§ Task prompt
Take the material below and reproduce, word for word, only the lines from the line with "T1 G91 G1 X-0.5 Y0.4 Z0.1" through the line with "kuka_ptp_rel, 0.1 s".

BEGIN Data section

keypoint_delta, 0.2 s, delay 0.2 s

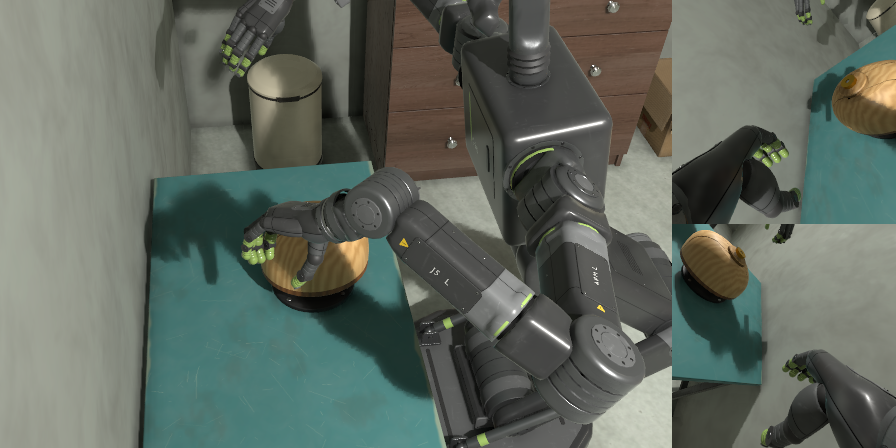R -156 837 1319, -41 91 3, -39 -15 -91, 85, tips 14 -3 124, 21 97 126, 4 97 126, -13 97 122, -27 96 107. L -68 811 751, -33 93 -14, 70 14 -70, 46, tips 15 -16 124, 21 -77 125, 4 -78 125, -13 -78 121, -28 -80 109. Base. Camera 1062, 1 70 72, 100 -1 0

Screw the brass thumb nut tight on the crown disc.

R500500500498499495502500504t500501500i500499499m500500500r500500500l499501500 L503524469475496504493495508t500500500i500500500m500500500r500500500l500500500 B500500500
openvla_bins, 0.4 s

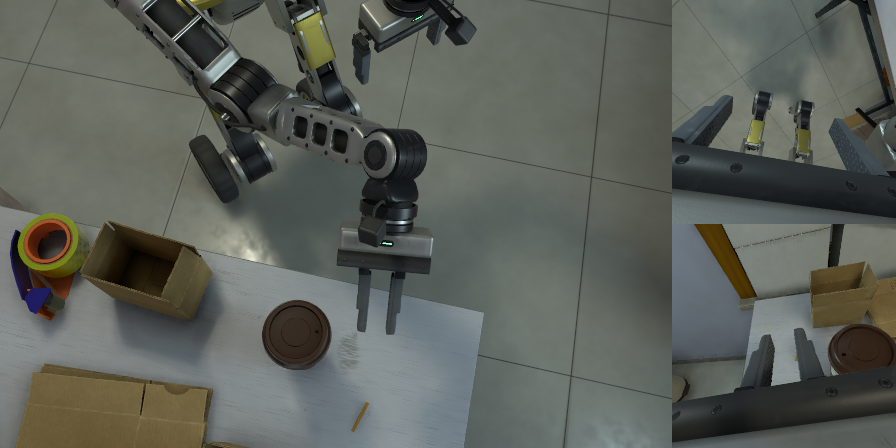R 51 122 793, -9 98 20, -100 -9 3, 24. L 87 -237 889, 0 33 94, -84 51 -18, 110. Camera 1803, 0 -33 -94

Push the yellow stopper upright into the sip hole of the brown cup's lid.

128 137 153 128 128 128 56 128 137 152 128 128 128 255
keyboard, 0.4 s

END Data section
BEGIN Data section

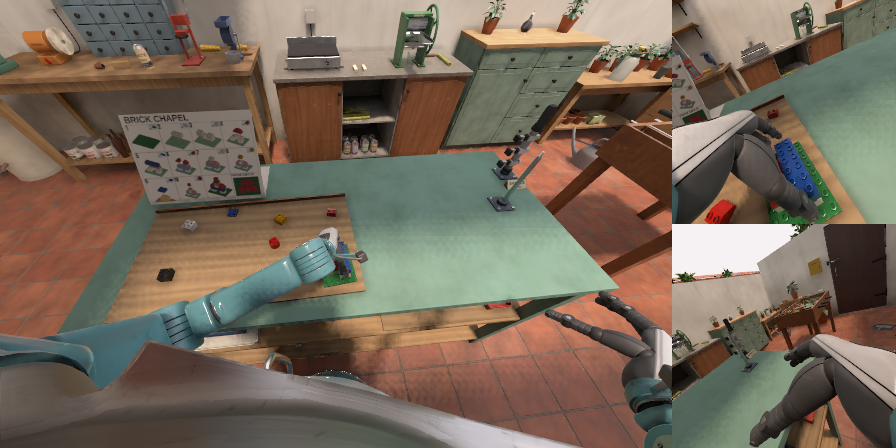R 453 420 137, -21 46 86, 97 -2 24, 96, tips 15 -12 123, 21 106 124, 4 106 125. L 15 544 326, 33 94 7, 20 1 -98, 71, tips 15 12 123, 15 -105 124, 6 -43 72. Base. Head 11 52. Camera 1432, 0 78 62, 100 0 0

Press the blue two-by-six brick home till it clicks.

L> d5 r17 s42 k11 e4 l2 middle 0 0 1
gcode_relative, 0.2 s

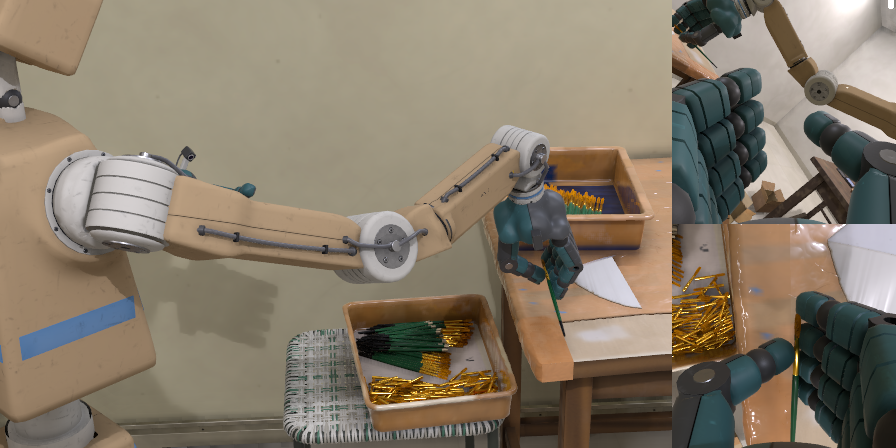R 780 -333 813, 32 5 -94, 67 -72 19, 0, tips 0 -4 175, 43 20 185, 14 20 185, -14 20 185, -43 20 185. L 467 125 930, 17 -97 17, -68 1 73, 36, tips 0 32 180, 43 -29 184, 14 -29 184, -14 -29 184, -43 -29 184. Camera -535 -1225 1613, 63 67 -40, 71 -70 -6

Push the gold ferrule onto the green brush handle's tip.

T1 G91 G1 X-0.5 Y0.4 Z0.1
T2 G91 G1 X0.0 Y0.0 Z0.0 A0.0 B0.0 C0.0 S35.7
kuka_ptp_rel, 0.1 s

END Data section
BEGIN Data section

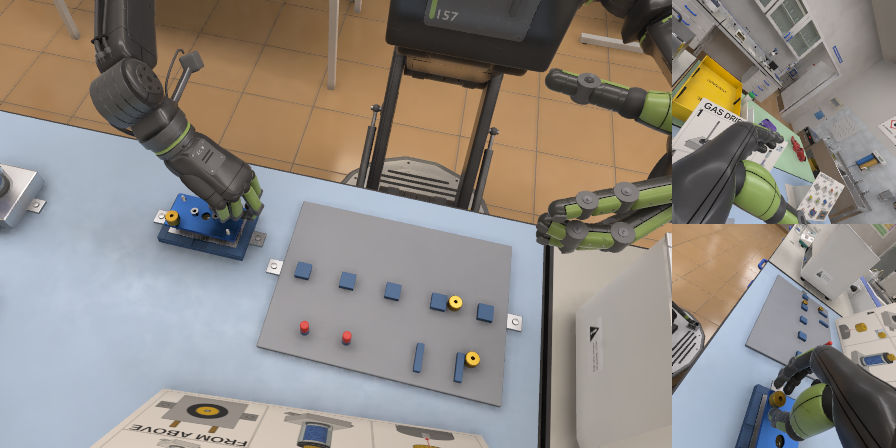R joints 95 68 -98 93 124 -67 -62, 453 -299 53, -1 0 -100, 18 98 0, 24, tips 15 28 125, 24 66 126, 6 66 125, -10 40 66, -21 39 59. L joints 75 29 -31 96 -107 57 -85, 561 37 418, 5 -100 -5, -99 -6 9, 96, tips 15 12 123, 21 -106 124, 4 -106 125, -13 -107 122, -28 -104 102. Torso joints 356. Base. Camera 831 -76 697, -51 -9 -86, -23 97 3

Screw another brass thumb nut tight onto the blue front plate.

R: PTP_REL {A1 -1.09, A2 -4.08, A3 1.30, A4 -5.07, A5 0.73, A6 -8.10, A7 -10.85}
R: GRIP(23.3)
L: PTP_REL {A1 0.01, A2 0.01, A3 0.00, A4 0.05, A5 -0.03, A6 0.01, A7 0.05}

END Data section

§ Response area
T1 G91 G1 X-0.5 Y0.4 Z0.1
T2 G91 G1 X0.0 Y0.0 Z0.0 A0.0 B0.0 C0.0 S35.7
kuka_ptp_rel, 0.1 s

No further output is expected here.